Now I know that I don't have a bad life at all. I have loving parents, amazing siblings, supportive friends/family and I wouldn't change any of that.

But even though I don't have a hard life in that way I still do have a lot of personal problems. I have been diagnosed with depression and suicide. I have gone through some sexual assault/harassment. All my life I've struggled with body image. And by "body image" I don't mean "Oh my god! I way 100 pound!" I mean like the doctors are really concerned for me because of shit I'll get to in a minute. and I've also always struggled to fit in.


So first off let's start with my depression/suicidal thoughts. This all started September October of 2016. I began feeling a lot more down and even feeling completely numb some days. I just didn't see the light anymore which made me not really wanna live. I didn't see a point in all honesty. But soon my parents got help after I talked to them about the self harming I had been doing and even multiple attempts at suicide. I eventually got help and was diagnosed with depression. But of cores me being me I refused to take any of the medication saying I wasn't going to rely on some pill to make me happy, and that felt worse then the depression made me feel. But truthfully I have gotten better but every once in a while I'll feel the same way again and wish it was all over. I am working on it but it's been hard.


Next is something I'm usually not very verbal about because it makes me very uncomfortable. This is my story of being faced with sexual assault.
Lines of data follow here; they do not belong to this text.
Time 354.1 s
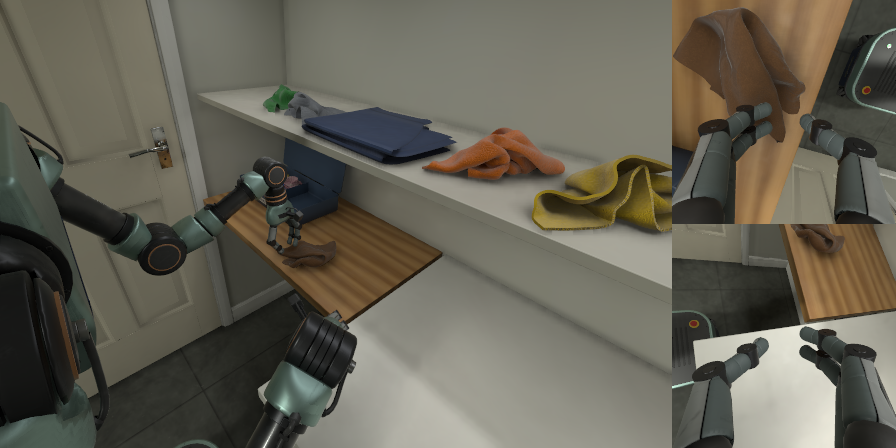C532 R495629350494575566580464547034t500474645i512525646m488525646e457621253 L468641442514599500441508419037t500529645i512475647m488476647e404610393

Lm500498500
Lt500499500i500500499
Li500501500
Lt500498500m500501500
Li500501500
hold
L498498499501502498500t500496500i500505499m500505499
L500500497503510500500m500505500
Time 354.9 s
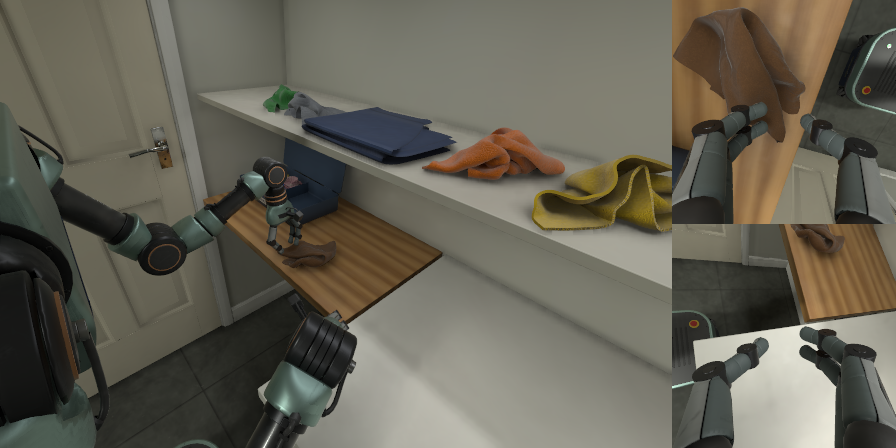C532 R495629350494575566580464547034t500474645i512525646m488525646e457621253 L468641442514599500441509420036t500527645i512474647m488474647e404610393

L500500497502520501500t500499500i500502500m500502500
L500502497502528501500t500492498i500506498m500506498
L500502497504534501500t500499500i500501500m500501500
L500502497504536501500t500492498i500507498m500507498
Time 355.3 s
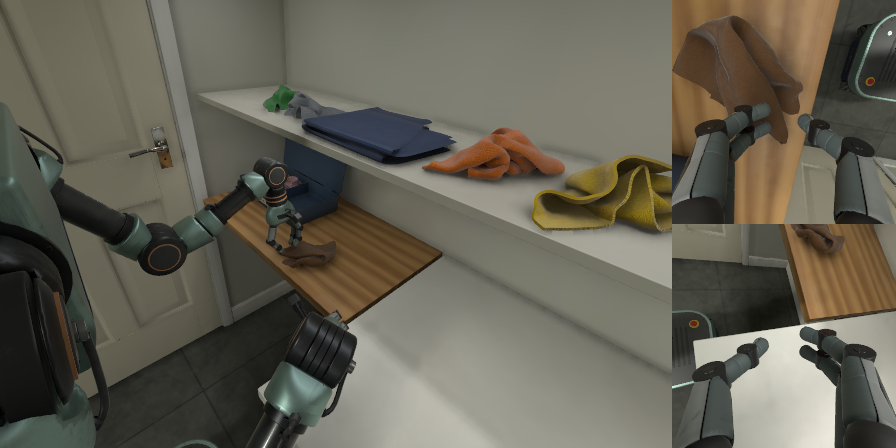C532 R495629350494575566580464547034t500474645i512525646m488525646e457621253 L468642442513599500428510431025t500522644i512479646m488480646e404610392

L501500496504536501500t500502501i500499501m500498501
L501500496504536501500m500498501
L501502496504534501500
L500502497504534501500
I have only ever told two people, and mentioned it once before. I haven't ever told my parents because it was so long ago and it honestly scares me way to much to tell them. See I was 4 maybe 5 years old. I didn't know what sex was or anything like that. I was a happy child who enjoyed just well being me. But one day my perspective on the world and the people in it really changed. I had went to my aunts house one evening to just hang out and say hello. My aunt's ex husband had a friend over who had a son who was about 10 or 11. we had all went up to my aunts room to play for a little wile. By we I mean my cousin, me, and the boy. Well my cousin had said he would be right back he had to grab something from outside which me and the boy knew would take him a while since it was pretty dark out. Once my cousin left the boy had locked the door and started asking me to remove my clothing and let him see. Now I obviously didn't know why he wanted to see me naked or anything like that, but I sure as hell was uncomfortable. I said no repeatedly but he didn't listen. He proceeded to remove my close and do things I don't even want to speak of. I was not penetrated but I was touch in places a child should never be touched. Let alone anyone if they say no. Thank god my aunt called us down for ice cream. Mainly because he was forced to stop. I remember crying as he threatened to hurt my little sister if I ever told anyone so I didn't. I just sat there that night staring at my ice cream. Even after all these years I tend to get very uncomfortable with any contact with humans. Sometimes my friends will squeeze or boop my boobs as a joke not knowing how it really affects me. But I don't stop anyone because I don't want to seem super emotional. (if that makes sense)  And that's my story with sexual assault/harassment.


Now onto body image. Like I said I don't mean the "I weigh 100 pounds oh my gawd I'm so fat!" I mean I weigh way more than this. And my doctor is really concerned because I don't eat much, I exercise, and all that, plus every time I eat I throw up afterwards. I just don't know anymore.

Lastly my fitting in. This mainly resolves around me being pan and stuff and how hard it's been lately with just feeling at home. Plus I rally like this girl, who's also one of my best friends and ughhhh. I'm a mess right now so I apologies if I just disappear again. I'm really just trying to get my life back on track and fix myself.

That's all, bi. (also its late so I apologies for any spelling errors because it is unedited and I just had to rant.)